“中学受験”に見る親と子の姿

中学受験で難関中学に落ちた息子が、「超難関」国立大学に合格できた意外な理由

2022/04/24 16:00
鳥居りんこ(とりい・りんこ)

“親子の受験”といわれる中学受験。思春期に差し掛かった子どもと親が二人三脚で挑む受験は、さまざまなすったもんだもあり、一筋縄ではいかないらしい。中学受験から見えてくる親子関係を、『偏差値30からの中学受験シリーズ』(学研)などの著書で知られ、長年中学受験を取材し続けてきた鳥居りんこ氏がつづる。

写真ACより

 中学受験というものは、時に「残酷なイベント」と評されることがある。

 その理由のひとつに、我が子そのものの価値ではなく、数字上の価値のほうを重視しがちになるということが挙げられている。保護者が「〇中学に合格できなければ失敗」「偏差値60以上でなければ行く意味なし」という考え方に縛られてしまうと、そのリスクが上がってしまいかねないので注意が必要なのだ。 

 もちろん、偏差値が高く、大学進学実績も良い中高一貫校が素晴らしい学校であることに異論はないが、私の長い取材経験から言わせていただくならば、どの中高一貫校も高い教育理念のもとに運営されており、総じて恵まれた教育環境にあるといえる。要は数字よりも、本人に合っているかどうかのほうが重要なのだ。

 耕平くん(仮名)の父親である洋平さん(仮名)は家庭の事情で大学に行くことが叶わず、学歴社会が色濃く残る企業に高卒で入ったものの「辛酸をなめた」というサラリーマン人生を送っていたそうだ。しかし、数年でその暮らしに見切りをつけたという。

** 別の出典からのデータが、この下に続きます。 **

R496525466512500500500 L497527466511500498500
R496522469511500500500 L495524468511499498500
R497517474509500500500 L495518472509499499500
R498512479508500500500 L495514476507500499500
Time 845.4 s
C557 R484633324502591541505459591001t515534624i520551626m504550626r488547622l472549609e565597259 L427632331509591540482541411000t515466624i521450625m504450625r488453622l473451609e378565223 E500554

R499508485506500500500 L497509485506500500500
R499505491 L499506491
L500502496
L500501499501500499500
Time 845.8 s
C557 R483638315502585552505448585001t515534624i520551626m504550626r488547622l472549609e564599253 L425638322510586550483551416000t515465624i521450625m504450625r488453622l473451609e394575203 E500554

「学歴があるってだけで与えられる仕事の内容も違いましたし、もっと言えば、大した仕事もできない人間が学歴の傘に守られて出世していくような会社だったので、これじゃダメだと思って、金を貯めて夜学に入り直したってわけです。たまたま、私はうまくいきましたが、それでも、遠回りをしたことは否めず、耕平には私のような苦労は絶対にさせてはならないって思っていました」

 洋平さんは苦労の末に、ある士業職に就き、独立して今は幅広く事業を展開している、いわゆる“成功者”であるが、この経験があるために、息子である耕平くんには早い内に「ゴールデンルート」を与えてあげたかったのだそうだ。

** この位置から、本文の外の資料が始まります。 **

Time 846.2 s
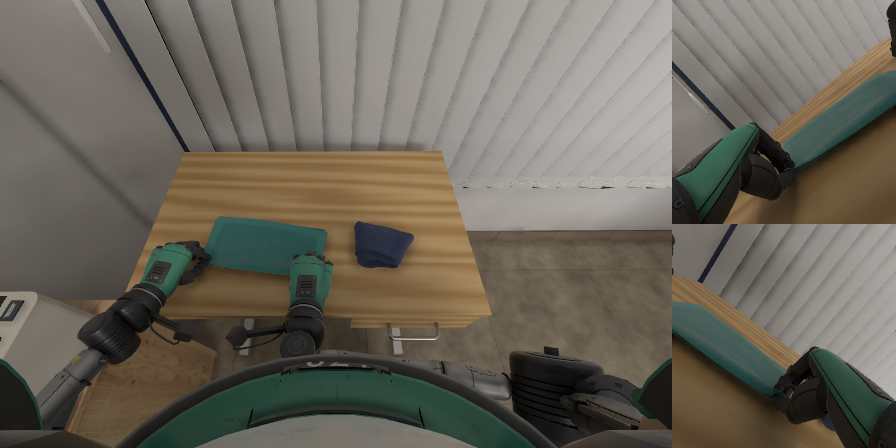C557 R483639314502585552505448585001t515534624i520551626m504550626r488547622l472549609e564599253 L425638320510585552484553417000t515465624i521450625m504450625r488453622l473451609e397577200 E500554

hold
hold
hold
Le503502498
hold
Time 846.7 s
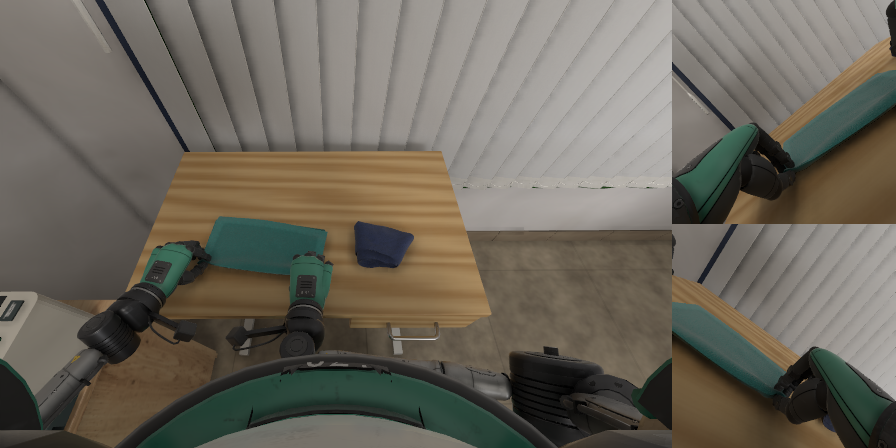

「当時は努力すれば、中学受験の勉強なんて楽勝だ! って思っていましたから、模試の結果が悪かったら、耕平を叱責するなんて当たり前でしたね⋯⋯。この中学(最難関中学)に行きさえすれば、将来の安泰切符を得られると思い込んでいましたから、中学受験の3年間の頑張りなんて大した苦労じゃないって思って、やっぱり、すごく勉強はやらせていました」

 耕平くんは模試の成績も決して悪くはなかったそうだが、結果的に第3志望校にしか合格できなかったそうだ。